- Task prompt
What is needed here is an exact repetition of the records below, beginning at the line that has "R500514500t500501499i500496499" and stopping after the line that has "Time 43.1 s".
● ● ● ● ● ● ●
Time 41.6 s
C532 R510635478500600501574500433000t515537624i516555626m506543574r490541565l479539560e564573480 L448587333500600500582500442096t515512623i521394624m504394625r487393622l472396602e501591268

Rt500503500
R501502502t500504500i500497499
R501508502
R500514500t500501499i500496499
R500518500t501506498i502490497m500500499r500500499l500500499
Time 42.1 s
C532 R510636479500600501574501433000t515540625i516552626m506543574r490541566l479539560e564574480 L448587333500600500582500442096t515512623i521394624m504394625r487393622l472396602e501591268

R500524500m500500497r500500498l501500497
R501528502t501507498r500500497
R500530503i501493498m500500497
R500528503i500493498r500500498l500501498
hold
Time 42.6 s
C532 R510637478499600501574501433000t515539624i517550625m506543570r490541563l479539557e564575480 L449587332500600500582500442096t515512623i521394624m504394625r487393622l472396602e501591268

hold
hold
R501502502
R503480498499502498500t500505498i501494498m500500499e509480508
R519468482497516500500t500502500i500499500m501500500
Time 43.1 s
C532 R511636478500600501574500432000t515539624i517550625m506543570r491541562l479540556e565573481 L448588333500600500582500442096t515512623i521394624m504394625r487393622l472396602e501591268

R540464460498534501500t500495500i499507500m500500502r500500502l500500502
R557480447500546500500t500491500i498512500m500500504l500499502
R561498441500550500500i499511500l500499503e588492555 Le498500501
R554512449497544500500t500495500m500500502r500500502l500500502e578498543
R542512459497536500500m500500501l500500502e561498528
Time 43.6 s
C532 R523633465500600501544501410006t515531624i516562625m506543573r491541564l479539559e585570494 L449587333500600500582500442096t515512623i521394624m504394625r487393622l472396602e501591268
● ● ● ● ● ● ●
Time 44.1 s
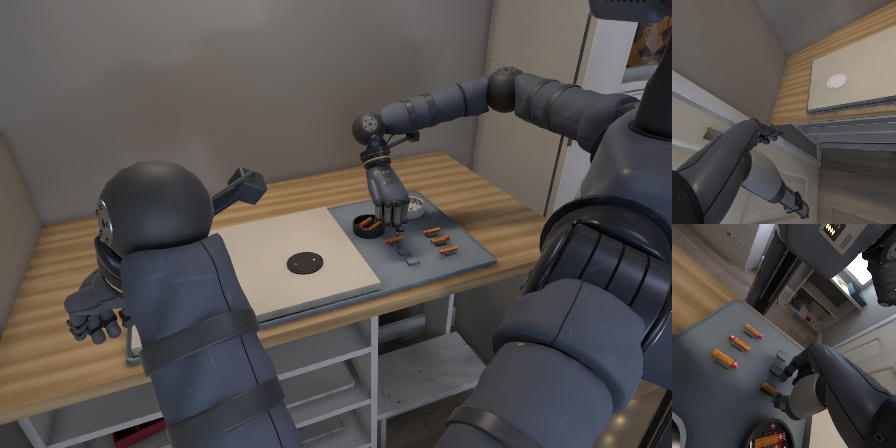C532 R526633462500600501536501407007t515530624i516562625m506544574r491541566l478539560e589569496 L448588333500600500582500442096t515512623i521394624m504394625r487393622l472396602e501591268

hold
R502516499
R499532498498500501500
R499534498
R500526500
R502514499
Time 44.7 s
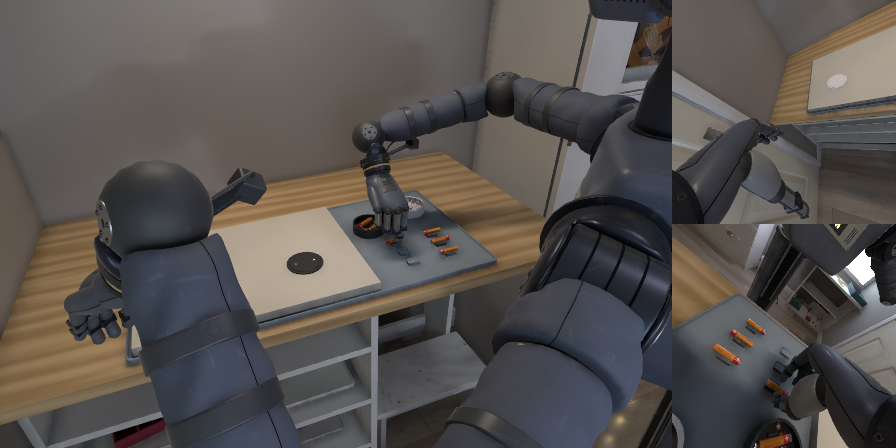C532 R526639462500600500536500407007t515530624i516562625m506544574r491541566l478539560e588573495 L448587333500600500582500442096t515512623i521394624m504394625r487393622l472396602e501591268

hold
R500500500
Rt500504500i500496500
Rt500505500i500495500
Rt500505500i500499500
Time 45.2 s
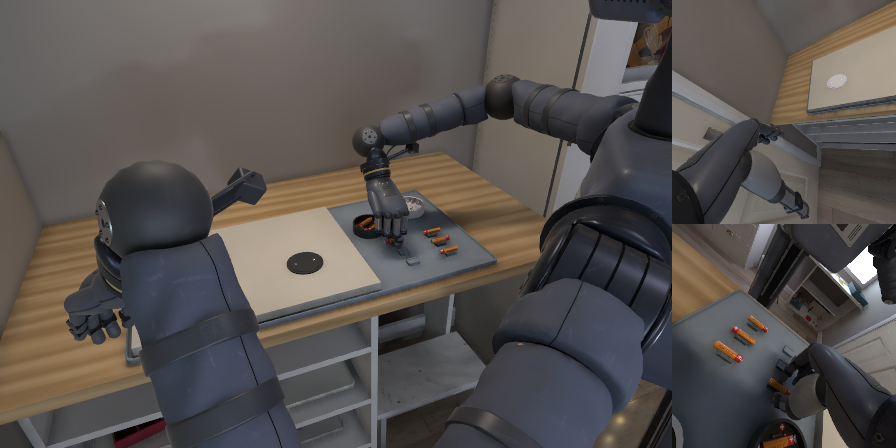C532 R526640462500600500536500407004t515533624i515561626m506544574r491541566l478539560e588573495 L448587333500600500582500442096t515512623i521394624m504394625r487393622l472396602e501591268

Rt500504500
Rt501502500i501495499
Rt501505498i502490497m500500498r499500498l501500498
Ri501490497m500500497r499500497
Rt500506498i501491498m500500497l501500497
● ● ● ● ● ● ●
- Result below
R500514500t500501499i500496499
R500518500t501506498i502490497m500500499r500500499l500500499
Time 42.1 s
C532 R510636479500600501574501433000t515540625i516552626m506543574r490541566l479539560e564574480 L448587333500600500582500442096t515512623i521394624m504394625r487393622l472396602e501591268

R500524500m500500497r500500498l501500497
R501528502t501507498r500500497
R500530503i501493498m500500497
R500528503i500493498r500500498l500501498
hold
Time 42.6 s
C532 R510637478499600501574501433000t515539624i517550625m506543570r490541563l479539557e564575480 L449587332500600500582500442096t515512623i521394624m504394625r487393622l472396602e501591268

hold
hold
R501502502
R503480498499502498500t500505498i501494498m500500499e509480508
R519468482497516500500t500502500i500499500m501500500
Time 43.1 s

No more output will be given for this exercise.